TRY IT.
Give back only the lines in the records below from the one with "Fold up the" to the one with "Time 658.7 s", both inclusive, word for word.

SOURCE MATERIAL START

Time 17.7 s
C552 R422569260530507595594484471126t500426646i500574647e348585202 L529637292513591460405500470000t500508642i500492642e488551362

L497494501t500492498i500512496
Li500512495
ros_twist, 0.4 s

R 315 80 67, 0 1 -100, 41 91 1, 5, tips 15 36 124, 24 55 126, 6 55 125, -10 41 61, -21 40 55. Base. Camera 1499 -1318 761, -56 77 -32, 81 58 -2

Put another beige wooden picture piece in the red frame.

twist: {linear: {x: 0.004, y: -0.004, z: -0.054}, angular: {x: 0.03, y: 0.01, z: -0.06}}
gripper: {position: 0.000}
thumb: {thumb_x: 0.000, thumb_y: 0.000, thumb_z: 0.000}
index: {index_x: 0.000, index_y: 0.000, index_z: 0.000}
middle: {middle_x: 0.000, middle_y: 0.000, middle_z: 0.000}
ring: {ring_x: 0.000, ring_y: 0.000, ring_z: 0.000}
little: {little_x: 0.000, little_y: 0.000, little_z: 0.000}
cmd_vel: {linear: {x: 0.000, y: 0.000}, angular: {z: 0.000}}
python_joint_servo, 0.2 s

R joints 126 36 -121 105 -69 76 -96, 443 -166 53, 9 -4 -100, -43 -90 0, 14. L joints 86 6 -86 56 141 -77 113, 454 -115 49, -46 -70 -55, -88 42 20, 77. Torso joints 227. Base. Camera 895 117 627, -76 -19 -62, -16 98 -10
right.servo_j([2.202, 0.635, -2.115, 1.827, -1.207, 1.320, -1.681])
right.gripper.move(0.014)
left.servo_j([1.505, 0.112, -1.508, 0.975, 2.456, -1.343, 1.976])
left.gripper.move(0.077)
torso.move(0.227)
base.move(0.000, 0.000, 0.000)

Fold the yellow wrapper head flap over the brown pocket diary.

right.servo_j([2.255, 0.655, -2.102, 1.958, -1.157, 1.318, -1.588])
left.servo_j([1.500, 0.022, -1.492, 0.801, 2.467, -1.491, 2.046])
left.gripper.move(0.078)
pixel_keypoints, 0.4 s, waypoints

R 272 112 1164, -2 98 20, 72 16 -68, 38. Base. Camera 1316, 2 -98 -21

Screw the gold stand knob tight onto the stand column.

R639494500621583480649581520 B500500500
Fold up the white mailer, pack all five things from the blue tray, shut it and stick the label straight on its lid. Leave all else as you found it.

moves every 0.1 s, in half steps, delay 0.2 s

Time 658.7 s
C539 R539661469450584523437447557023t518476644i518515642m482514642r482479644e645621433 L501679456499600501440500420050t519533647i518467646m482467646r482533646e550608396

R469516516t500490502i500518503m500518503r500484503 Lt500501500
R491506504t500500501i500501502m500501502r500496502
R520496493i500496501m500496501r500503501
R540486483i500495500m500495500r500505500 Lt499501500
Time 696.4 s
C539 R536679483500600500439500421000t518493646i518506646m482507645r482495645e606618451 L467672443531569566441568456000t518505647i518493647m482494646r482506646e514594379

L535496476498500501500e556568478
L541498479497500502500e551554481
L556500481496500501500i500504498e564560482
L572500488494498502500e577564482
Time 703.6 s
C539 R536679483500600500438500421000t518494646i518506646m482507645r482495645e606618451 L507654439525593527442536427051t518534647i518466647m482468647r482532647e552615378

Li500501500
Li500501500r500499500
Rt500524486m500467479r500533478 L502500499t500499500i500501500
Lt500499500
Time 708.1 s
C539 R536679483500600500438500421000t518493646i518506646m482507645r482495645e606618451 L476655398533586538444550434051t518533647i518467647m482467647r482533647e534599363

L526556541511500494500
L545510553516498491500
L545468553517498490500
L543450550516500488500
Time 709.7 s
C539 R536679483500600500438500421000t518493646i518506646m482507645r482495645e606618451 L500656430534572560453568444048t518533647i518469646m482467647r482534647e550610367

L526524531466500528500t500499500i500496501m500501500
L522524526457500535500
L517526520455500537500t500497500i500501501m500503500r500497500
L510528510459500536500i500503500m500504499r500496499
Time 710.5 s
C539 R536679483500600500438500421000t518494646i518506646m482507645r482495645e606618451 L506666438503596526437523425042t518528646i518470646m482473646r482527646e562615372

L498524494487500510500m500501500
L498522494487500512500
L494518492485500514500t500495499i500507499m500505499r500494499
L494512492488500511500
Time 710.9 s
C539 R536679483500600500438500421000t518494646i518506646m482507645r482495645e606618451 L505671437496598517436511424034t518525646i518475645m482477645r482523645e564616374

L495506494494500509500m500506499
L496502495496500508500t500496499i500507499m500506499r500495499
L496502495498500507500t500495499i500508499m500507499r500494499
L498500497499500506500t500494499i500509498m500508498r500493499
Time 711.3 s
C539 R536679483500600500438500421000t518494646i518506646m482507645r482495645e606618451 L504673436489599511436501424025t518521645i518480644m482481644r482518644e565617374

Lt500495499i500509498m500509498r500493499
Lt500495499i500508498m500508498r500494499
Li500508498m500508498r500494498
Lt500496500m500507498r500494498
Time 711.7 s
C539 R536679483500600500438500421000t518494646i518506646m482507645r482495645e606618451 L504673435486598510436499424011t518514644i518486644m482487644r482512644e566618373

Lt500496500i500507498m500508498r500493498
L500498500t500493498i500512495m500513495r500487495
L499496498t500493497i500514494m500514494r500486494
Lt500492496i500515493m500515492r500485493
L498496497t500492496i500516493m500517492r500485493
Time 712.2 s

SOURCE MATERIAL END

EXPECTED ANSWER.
Fold up the white mailer, pack all five things from the blue tray, shut it and stick the label straight on its lid. Leave all else as you found it.

moves every 0.1 s, in half steps, delay 0.2 s

Time 658.7 s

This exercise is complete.